Её тонкие ноздри чутко вздрагивали, когда она меня обнюхивала.
— Ты восхитительно пахнешь.
Я смутилась, а она бесшумно спрыгнула с подоконника на пол. Присев на корточки — её кожаные брюки на коленях натянулись и заблестели, — она раздвинула полы моего халата и потянулась лицом к моему животу. Меня передёрнуло, я отступила от неё. Она засмеялась и вскочила — так резко, что это выглядело как смена кадра: только что она сидела на корточках, а в следующую секунду уже стояла — худая, в облегающем кожаном костюме, коротенькая жакетка которого не скрывала пупка и застёгивалась на одну пуговицу. А ещё через секунду она уже схватила меня, и я увидела оскал её жёлтых зубов: у меня на глазах её клыки удлинились и стали похожими на вампирские. Да что там похожими — они и были вампирскими. Эйне зарылась лицом в мою шею, и я почувствовала её запах — затхлый, как в ящике с отсыревшими тряпками. Из моего сжавшегося от ужаса горла не вырвалось ни звука, колени подкосились, но она стиснула меня железной хваткой и не дала упасть.
— Нет, — тихонько засмеялась она, ероша мои волосы. — Нет. Я не трону тебя. Тебе повезло: я сегодня уже поужинала. Если бы я намеревалась убить тебя, я бы сделала это сразу и без лишних разговоров.
Эйне отпустила меня, и я плюхнулась на стул: ноги меня не держали, я их почти не чувствовала. В висках постукивало, по телу бежал холодок, а сердце трепыхалось, как пойманная в силки пташка. Уф! Вот так адреналин! Я глянула на себя в настольное зеркальце: нет, кажется, я не поседела от ужаса, только выглядела бледноватой, а глаза — как два блюдца.
1.4. Невоспитанная гостья
Эйне между тем расхаживала по комнате. Ковёр приглушал её шаги.
— Уютненько у тебя тут.
Она рассматривала книги, заглядывала в ящики, всё трогала руками и ничего не клала на место.
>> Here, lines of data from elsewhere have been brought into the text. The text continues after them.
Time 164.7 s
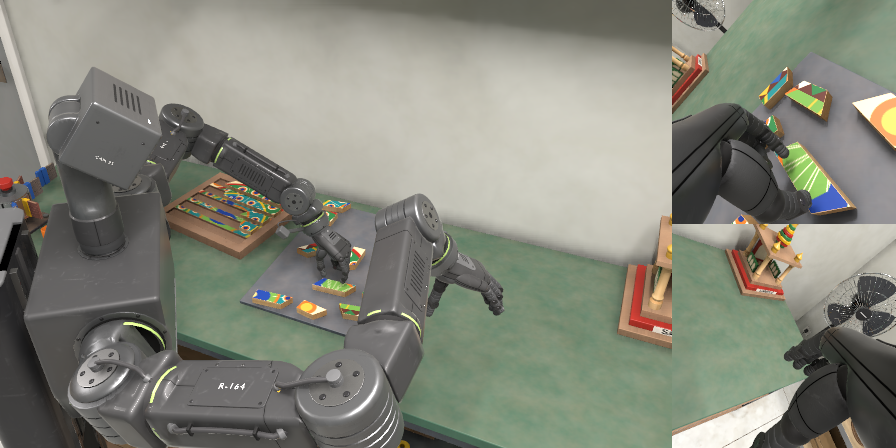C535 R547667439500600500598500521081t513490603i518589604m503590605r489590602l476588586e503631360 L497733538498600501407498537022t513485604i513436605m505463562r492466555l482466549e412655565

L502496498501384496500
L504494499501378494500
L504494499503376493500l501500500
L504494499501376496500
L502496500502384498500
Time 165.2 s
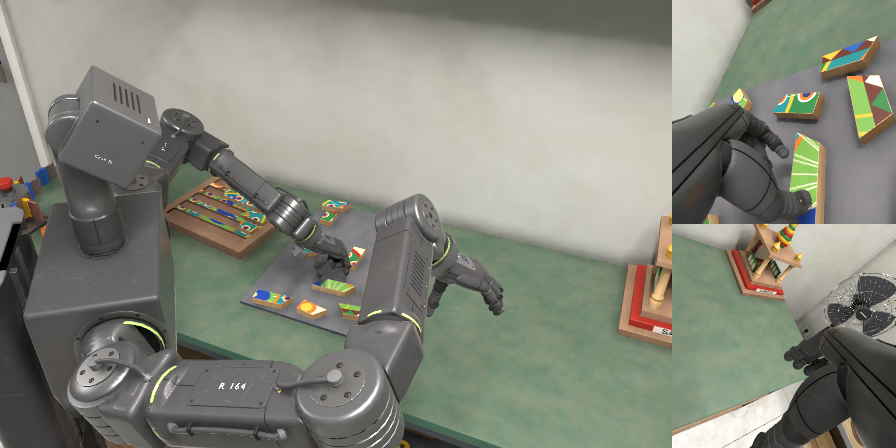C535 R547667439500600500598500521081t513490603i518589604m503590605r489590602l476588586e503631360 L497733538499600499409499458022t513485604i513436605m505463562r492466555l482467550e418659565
Мне не хватало духу сказать ей, что она ведёт себя не очень-то культурно, а ей было, как видно, плевать на приличия. Распахнув дверцы шкафа, Эйне разглядывала и перебирала мою одежду. Это был уже верх наглости, но я воспользовалась тем, что она повернулась ко мне спиной, и положила на неё крестное знамение. Я ожидала, что это если не испепелит её, то хотя бы прогонит, но она только хмыкнула.
— Это на меня не действует, — бросила она, не оборачиваясь.
У неё не было глаз на затылке, но каким-то образом она узнала, что я её перекрестила. Преспокойно перебирая мою одежду, она даже что-то насвистывала себе под нос; ей приглянулся тонкий сиреневый трикотажный джемпер, и она сказала:
— Я примерю, если не возражаешь.
Не дожидаясь моих возражений, она быстро скинула свою тесную кожаную жакетку, и под ней не оказалось ничего, даже белья. Округлостями фигуры Эйне похвастаться явно не могла: она была костлява, виднелись позвонки и проглядывали рёбра, а лопатки выпирали так, что, казалось, готовы были прорвать кожу. Натянув мой джемпер, она повернулась ко мне лицом и спросила:
— Ну, как мне это?
Осипшим от жути голосом я сказала:
— Знаете… Не очень. Не гармонирует с вашим цветом лица.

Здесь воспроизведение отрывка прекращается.